Real metagenomic reads
Observe in Supplemental Table 6 that CLARK-S classifies more reads than CLARK. On average, CLARK-S classifies 27% more reads than CLARK. Supplementary Table 5 indicates the reads count assigned by each tool to each species listed in [10] and present in the database. In order to compare results from CLARK/CLARK-S against [10], we estimate the “agreement rate”. For example, in the sample GC01, there are 8 species reported by the study [10] that are present in the database used (i.e., default NCBI/RefSeq genomes of bacteria, archaea and viruses). However, CLARK detected 6 species out of the 8 species, so its agreement rate is 75%. We repeat this estimation for all samples, i.e., for each sample we identified all species detected by [10] that were also present in the database (cf. Supplementary Table 4) and calculate the proportion of species CLARK and CLARK-S detected out of the identified species (cf. Supplementary Table 5).

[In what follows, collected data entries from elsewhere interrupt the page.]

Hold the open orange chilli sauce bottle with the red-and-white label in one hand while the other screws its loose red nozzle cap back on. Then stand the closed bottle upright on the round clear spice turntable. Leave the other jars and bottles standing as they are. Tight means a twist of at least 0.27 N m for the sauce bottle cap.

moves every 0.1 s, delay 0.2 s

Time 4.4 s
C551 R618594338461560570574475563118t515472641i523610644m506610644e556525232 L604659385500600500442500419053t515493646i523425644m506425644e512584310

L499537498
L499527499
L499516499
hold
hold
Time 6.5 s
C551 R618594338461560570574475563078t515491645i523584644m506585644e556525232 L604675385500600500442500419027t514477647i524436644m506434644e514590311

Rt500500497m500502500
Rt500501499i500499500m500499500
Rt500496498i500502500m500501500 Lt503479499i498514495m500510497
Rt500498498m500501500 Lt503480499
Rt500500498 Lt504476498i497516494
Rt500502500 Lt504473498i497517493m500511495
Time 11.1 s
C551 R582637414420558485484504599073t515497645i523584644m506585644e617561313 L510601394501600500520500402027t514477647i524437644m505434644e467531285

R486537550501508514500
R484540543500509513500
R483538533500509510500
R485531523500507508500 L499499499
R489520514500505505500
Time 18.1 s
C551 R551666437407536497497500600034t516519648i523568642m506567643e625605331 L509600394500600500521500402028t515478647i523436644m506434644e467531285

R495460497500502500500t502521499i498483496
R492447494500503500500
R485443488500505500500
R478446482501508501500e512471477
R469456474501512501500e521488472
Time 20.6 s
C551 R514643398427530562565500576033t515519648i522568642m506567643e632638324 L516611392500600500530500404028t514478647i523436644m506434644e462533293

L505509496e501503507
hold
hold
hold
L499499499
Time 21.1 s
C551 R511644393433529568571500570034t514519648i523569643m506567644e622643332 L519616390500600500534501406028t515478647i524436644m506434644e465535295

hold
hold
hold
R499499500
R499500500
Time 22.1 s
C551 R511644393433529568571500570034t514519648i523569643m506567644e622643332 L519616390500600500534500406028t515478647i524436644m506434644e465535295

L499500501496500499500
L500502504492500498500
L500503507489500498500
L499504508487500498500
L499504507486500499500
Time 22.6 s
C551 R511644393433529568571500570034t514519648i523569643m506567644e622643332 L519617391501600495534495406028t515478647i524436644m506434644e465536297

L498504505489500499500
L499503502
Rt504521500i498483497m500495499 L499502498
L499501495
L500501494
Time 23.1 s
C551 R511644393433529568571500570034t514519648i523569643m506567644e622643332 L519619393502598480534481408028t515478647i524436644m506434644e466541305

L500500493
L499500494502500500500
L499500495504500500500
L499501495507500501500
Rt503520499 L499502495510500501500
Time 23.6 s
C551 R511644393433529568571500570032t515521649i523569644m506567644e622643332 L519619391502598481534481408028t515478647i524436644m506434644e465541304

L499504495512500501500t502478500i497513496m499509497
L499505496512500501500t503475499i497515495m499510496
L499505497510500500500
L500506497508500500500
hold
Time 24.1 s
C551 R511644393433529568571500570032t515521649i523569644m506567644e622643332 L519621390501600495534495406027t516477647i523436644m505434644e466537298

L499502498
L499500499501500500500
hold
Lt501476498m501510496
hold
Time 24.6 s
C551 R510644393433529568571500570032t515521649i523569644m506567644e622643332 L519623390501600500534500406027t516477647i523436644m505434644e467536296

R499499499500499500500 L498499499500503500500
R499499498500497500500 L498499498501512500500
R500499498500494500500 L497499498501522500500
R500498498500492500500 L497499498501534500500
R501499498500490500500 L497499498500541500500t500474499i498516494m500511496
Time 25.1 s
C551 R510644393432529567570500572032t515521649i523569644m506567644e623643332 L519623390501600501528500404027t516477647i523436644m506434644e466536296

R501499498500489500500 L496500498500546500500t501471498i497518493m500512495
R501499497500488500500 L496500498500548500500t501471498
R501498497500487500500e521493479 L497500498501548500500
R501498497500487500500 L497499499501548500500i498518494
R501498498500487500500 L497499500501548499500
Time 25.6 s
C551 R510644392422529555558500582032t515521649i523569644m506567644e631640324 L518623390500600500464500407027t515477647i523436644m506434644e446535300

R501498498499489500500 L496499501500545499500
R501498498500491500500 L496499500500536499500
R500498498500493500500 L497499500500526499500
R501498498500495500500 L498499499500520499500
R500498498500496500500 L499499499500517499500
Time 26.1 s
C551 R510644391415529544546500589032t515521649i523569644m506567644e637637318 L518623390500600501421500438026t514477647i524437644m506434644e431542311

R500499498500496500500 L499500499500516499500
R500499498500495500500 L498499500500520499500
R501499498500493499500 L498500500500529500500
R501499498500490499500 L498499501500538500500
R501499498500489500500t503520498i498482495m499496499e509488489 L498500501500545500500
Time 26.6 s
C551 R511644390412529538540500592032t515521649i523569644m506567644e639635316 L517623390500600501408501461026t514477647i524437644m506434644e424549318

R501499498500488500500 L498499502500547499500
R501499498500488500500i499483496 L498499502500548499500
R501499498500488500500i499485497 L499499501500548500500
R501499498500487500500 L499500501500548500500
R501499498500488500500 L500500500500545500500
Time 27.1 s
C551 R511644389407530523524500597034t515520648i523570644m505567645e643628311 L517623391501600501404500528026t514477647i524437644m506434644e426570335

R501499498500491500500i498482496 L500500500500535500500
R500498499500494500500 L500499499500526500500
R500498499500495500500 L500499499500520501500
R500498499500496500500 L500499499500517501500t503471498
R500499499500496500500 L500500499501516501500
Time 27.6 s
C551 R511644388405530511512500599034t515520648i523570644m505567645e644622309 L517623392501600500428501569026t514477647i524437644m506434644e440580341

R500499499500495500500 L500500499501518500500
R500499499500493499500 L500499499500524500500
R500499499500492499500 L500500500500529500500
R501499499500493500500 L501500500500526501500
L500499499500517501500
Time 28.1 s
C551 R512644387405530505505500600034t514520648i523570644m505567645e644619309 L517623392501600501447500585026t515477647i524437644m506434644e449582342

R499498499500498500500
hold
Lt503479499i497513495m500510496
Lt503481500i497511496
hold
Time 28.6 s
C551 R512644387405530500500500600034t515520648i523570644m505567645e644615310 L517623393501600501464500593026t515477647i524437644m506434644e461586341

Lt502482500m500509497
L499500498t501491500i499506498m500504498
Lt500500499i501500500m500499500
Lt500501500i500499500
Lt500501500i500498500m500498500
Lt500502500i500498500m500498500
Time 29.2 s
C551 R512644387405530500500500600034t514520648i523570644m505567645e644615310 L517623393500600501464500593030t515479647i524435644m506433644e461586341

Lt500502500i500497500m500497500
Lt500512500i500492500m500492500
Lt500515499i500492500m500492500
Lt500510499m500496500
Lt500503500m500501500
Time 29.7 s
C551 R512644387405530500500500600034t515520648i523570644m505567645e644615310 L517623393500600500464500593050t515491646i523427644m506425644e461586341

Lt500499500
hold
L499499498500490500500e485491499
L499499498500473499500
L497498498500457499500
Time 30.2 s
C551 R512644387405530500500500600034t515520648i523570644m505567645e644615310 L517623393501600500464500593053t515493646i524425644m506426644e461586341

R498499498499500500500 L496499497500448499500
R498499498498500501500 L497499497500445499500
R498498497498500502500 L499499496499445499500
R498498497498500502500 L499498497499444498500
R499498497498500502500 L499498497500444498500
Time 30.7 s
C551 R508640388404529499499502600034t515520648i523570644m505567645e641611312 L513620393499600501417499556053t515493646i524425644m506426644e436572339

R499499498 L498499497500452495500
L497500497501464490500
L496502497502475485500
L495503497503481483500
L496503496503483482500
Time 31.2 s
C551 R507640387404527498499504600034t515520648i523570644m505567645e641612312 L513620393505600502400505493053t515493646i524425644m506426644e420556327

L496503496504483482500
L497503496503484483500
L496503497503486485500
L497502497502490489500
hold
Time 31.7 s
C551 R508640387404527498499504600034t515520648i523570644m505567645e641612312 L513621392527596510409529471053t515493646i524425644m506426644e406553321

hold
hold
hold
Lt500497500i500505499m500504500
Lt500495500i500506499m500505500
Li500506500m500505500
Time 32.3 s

CLARK-S achieves consistently the highest “agreement rate” with [10] on all samples. For instance, in sample P00589 and P00720, CLARK-S detected the presence of the virus Enterobacter phage HK97 but CLARK did not; in sample P01136, CLARK-S detected Brucella ovis but CLARK did not. In general, CLARK-S identified more relevant organisms than the other tested tools, as observed by a recent study focusing on water samples [11].
Source code and data
CLARK-S is written in C++ and is freely available at http://clark.cs.ucr.edu. The synthetic datasets (default and unambiguous) are freely available at http://clark.cs.ucr.edu.
Competing interests
Authors declared they thave no competing interests.
Acknowledgements
This work was supported in part by the US NSF (IIS-1302134 and IIS-1526742).